Research is approved on the basis of its use in civilian applications. CPNI guidance highlights the dangers of “duel use” technology, which can be developed under the guise of a civilian technology but then redeployed for military use.
An Imperial spokesperson said “These projects are fundamental scientific research, carried out with partners and collaborators around the world and research findings are shared openly. All partnerships and collaborations at Imperial undergo thorough scrutiny and are regularly reviewed, working closely and regularly with the appropriate Government departments, with our commitments to UK national security given the utmost importance”.
Felix understands that Imperial College does not carry out classified research.
Some examples of sector-wide collaboration are fairly brazen.

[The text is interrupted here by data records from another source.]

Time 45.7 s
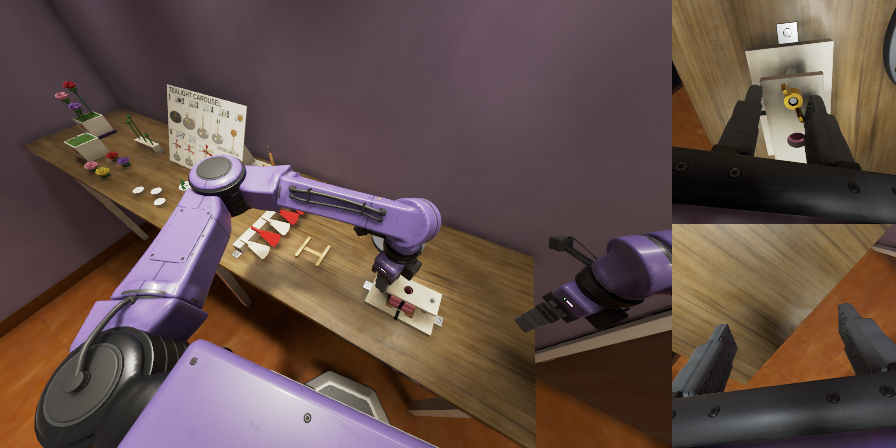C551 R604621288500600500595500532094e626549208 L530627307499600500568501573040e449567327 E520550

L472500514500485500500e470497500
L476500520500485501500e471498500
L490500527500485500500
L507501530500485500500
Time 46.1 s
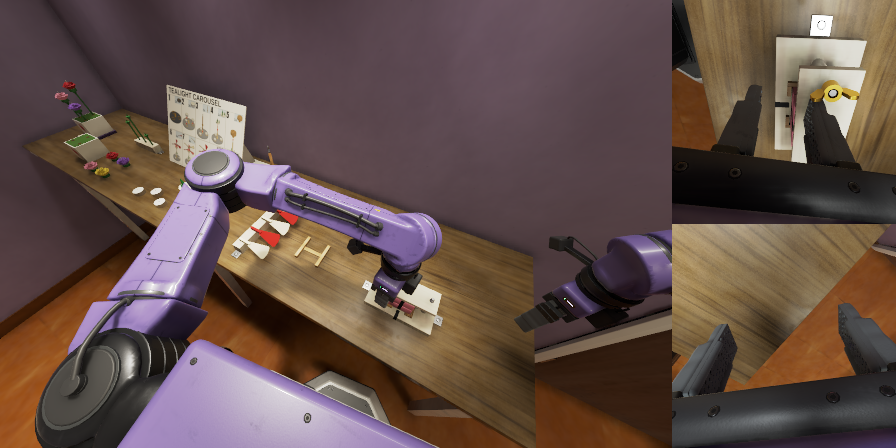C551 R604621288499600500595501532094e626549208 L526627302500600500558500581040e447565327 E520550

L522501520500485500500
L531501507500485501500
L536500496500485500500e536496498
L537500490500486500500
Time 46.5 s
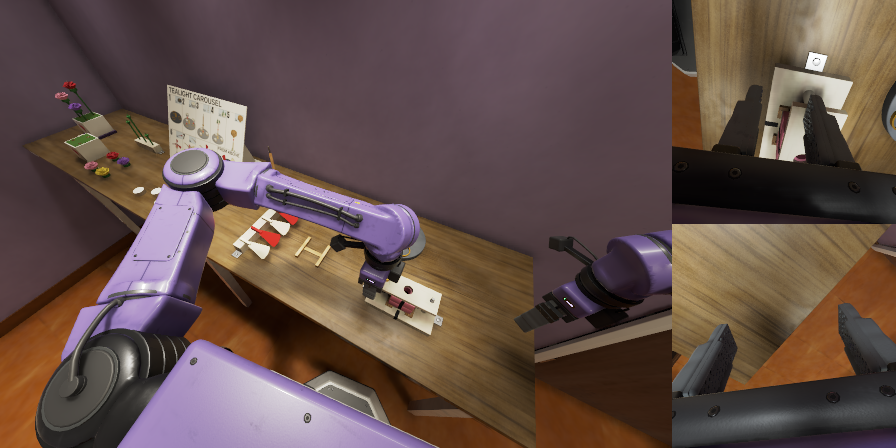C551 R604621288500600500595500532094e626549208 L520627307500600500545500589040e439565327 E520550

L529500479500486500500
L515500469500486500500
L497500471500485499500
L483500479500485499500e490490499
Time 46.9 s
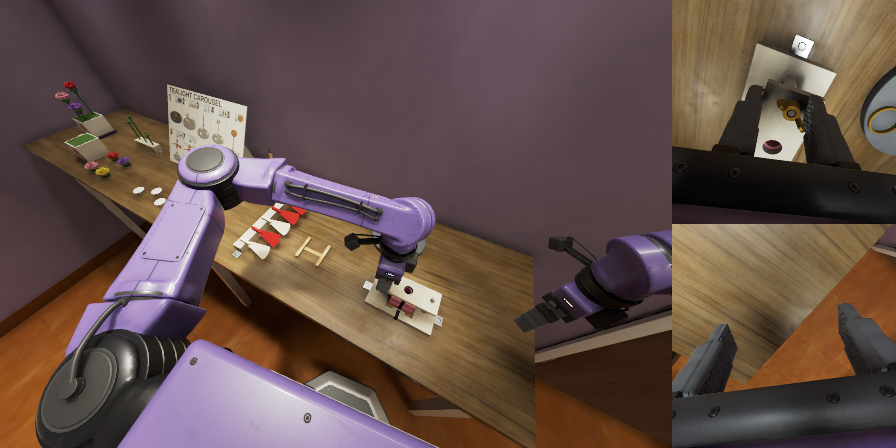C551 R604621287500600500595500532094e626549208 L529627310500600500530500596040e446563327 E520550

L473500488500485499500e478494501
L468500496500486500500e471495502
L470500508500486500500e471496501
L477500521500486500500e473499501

One University of Southampton professor has reportedly co-authored 18 papers with a Chinese scientist who designs warheads.
Chinese research institutions of concern usually fall within the group of Seven Sons universities, which have strong and indiscrete connections to the People’s Liberation Army (PLA).
Other funding sources of concern include Huawei, the Chinese telecoms giant which Imperial has consistently received flack for in the media and from Imperial College Union. In January 2021, Imperial College Union’s council voted to condemn the association of Imperial with Huawei on the grounds of human rights abuses committed against the Uyghur minority by the Chinese government, and Huawei’s suspected involvement in this persecution through the development of AI technology to track Uyghurs.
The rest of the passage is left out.